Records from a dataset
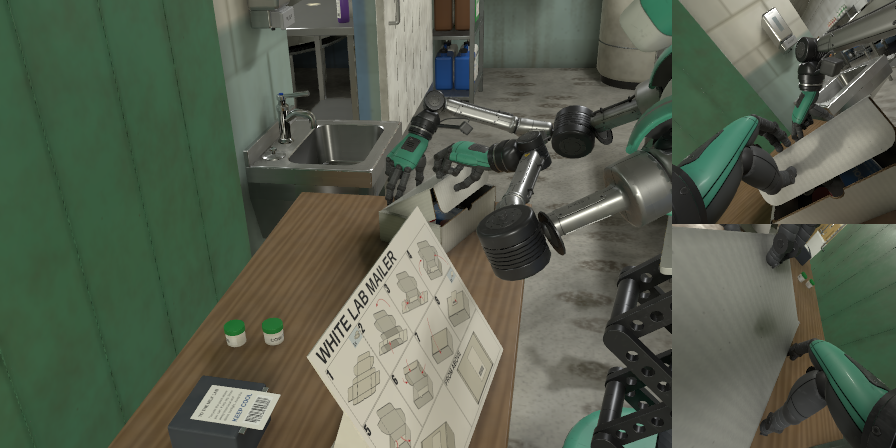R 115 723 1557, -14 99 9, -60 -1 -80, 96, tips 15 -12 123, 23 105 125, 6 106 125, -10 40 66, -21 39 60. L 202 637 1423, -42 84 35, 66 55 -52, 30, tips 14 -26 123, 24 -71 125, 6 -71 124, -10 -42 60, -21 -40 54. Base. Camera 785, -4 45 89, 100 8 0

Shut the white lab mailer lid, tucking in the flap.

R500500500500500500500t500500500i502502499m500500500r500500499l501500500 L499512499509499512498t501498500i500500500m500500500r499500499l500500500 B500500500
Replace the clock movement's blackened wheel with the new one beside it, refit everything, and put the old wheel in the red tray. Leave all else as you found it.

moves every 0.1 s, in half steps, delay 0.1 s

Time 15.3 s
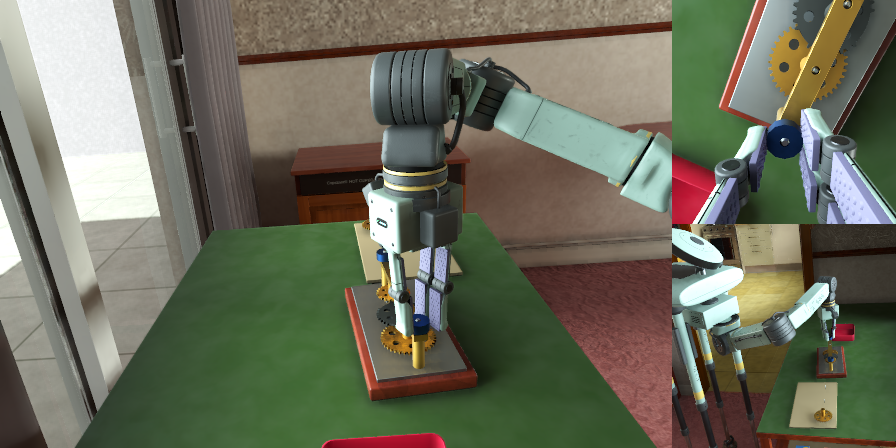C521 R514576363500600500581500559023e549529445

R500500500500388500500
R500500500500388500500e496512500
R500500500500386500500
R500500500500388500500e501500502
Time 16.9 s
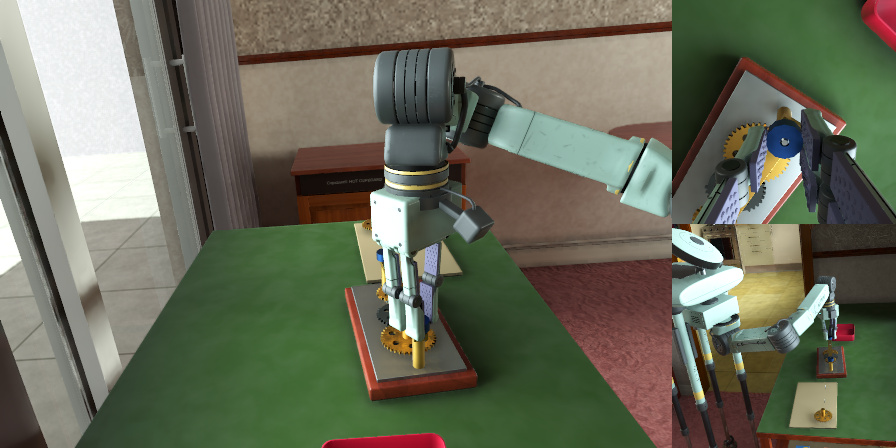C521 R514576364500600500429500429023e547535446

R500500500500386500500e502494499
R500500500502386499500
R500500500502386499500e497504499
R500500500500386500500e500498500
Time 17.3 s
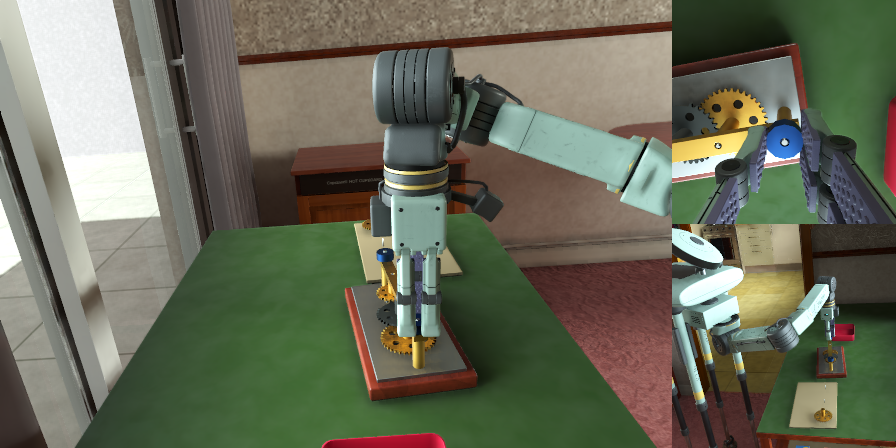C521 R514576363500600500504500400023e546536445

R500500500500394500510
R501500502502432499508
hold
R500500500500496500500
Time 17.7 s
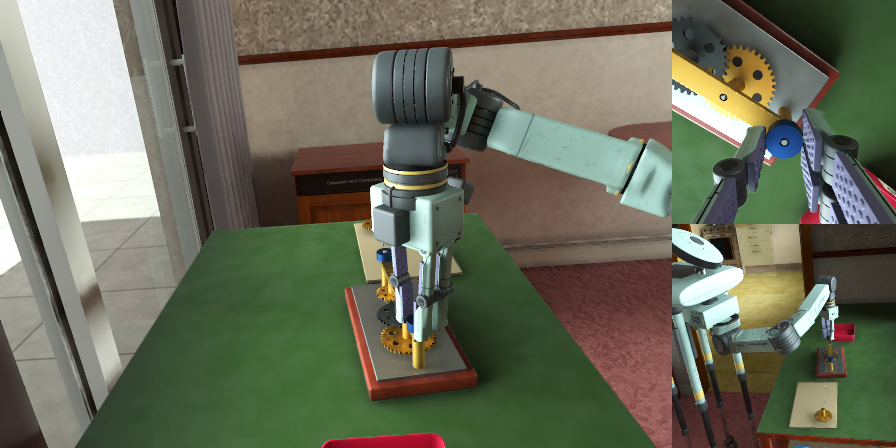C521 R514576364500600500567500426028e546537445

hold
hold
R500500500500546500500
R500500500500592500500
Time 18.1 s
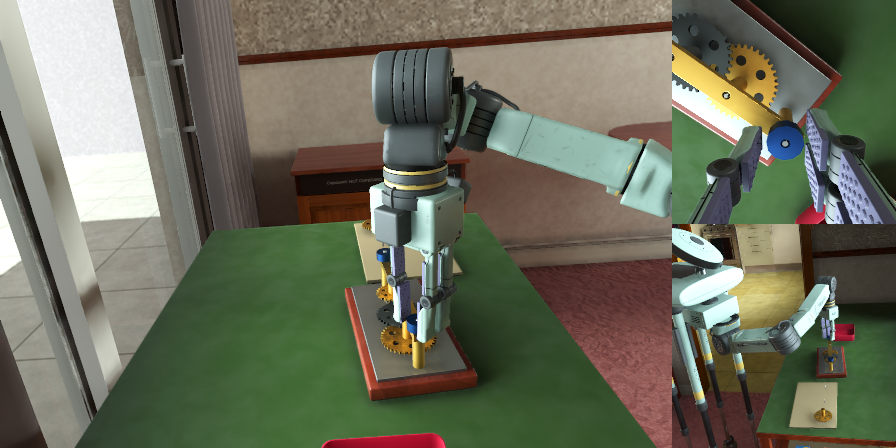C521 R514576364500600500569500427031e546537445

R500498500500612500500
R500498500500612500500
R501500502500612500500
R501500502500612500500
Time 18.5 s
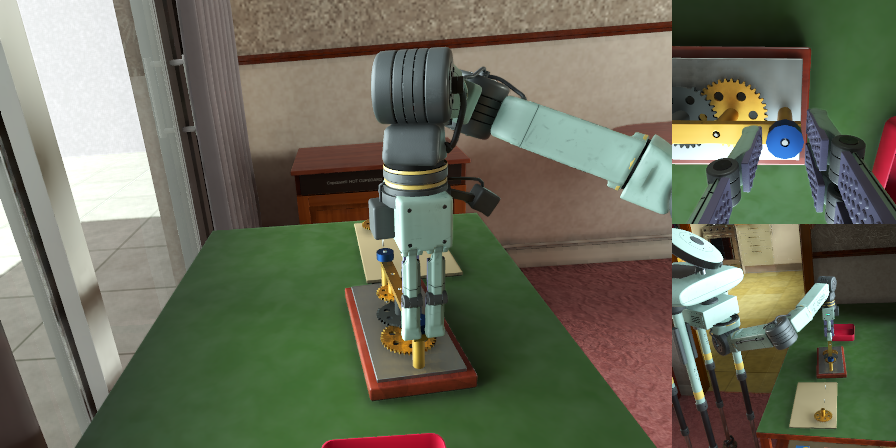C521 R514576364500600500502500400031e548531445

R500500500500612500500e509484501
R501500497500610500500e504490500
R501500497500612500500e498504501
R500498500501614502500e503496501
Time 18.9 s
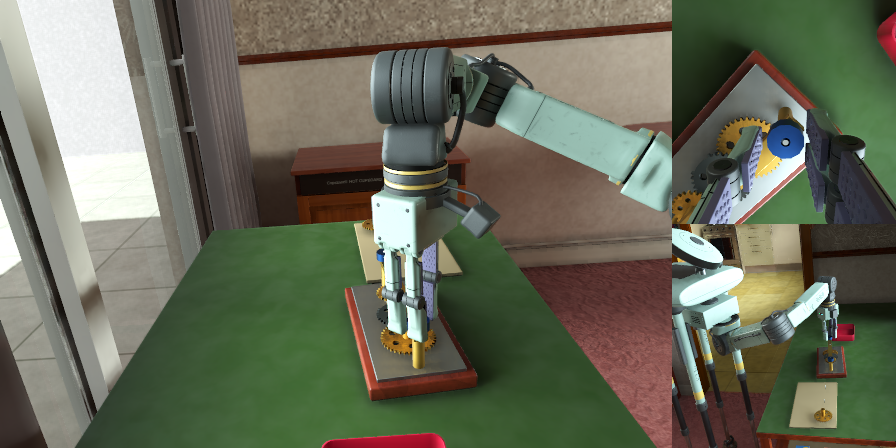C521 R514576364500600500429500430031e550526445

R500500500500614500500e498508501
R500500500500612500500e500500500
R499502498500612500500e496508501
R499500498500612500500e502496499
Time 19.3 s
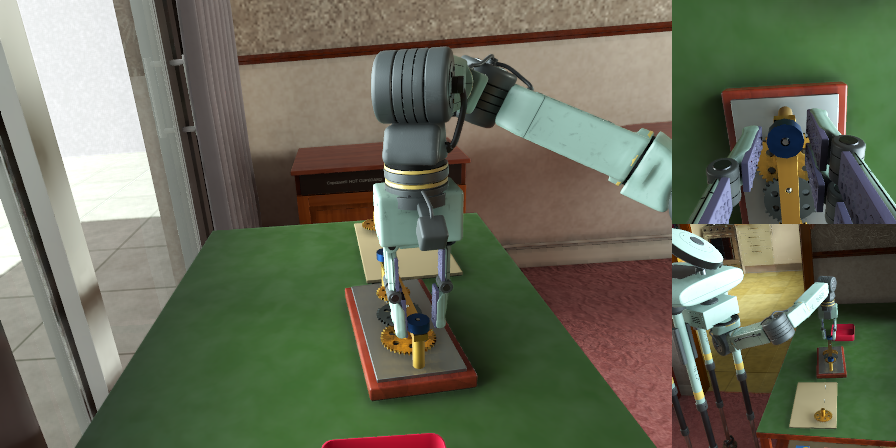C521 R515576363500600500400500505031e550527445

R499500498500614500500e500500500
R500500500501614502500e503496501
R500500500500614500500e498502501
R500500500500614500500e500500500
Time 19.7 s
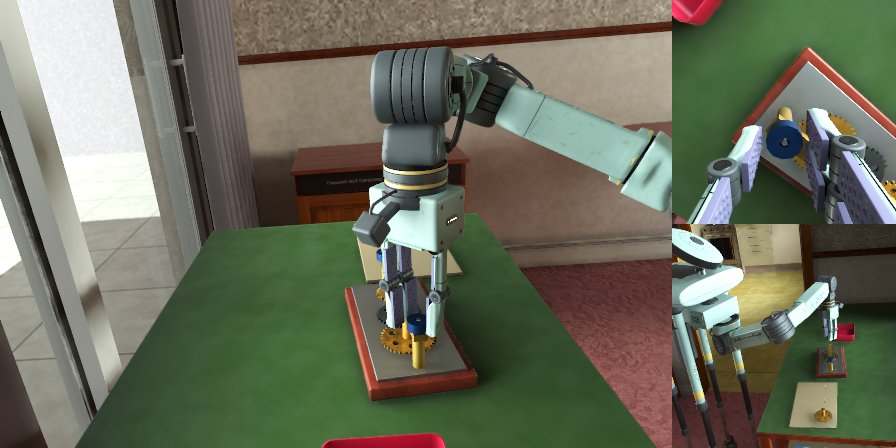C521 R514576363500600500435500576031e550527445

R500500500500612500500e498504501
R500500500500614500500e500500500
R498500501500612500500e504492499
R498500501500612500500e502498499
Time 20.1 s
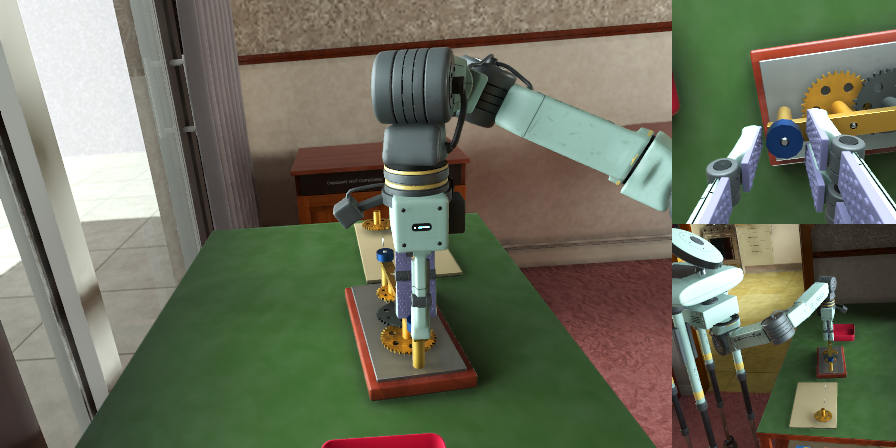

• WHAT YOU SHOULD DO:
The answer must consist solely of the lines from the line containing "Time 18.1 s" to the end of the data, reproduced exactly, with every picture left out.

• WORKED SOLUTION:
Time 18.1 s
C521 R514576364500600500569500427031e546537445

R500498500500612500500
R500498500500612500500
R501500502500612500500
R501500502500612500500
Time 18.5 s
C521 R514576364500600500502500400031e548531445

R500500500500612500500e509484501
R501500497500610500500e504490500
R501500497500612500500e498504501
R500498500501614502500e503496501
Time 18.9 s
C521 R514576364500600500429500430031e550526445

R500500500500614500500e498508501
R500500500500612500500e500500500
R499502498500612500500e496508501
R499500498500612500500e502496499
Time 19.3 s
C521 R515576363500600500400500505031e550527445

R499500498500614500500e500500500
R500500500501614502500e503496501
R500500500500614500500e498502501
R500500500500614500500e500500500
Time 19.7 s
C521 R514576363500600500435500576031e550527445

R500500500500612500500e498504501
R500500500500614500500e500500500
R498500501500612500500e504492499
R498500501500612500500e502498499
Time 20.1 s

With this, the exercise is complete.